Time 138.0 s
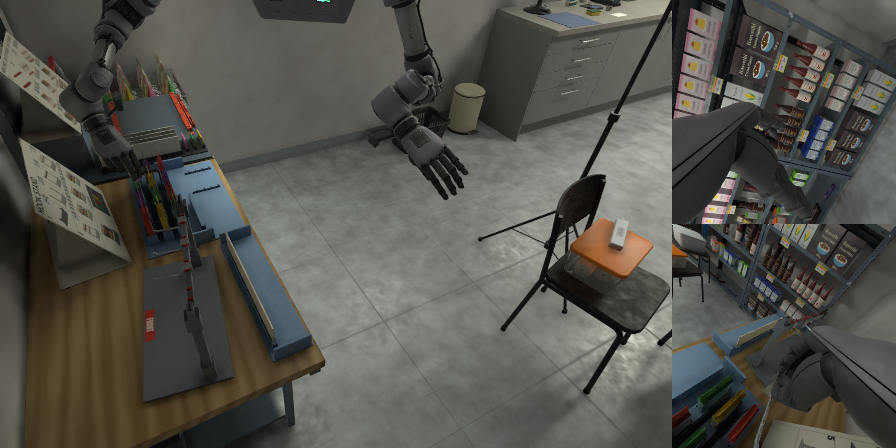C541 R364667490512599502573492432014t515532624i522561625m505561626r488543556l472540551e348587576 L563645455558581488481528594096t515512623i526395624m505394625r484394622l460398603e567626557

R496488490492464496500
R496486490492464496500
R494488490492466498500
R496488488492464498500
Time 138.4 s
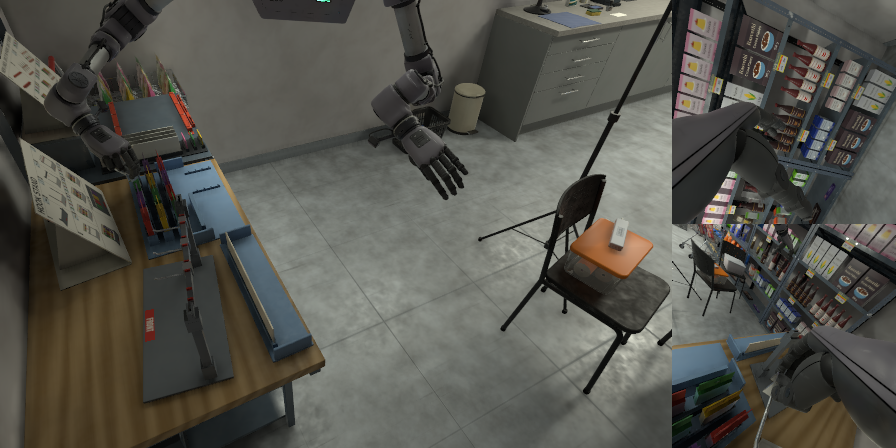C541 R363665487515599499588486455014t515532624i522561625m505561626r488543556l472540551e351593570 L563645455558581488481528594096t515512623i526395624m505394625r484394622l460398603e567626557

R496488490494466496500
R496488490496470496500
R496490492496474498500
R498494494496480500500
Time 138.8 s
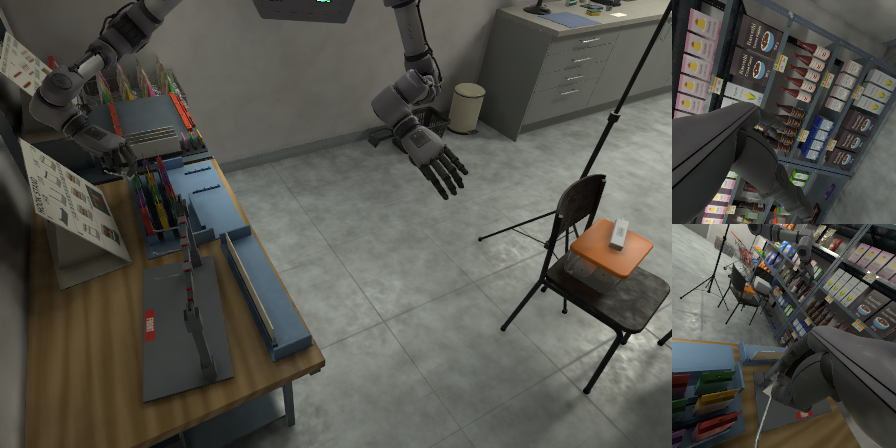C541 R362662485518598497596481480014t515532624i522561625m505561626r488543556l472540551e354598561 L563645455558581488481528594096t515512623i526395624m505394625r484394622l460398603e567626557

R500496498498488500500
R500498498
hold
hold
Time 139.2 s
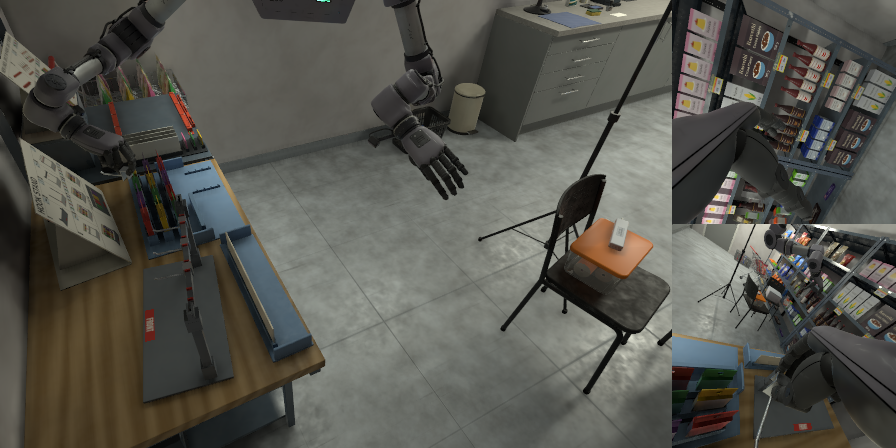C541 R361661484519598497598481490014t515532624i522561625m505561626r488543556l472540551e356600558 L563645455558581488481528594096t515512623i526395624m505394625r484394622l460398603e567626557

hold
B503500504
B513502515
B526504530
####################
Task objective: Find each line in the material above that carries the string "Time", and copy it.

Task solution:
Time 138.0 s
Time 138.4 s
Time 138.8 s
Time 139.2 s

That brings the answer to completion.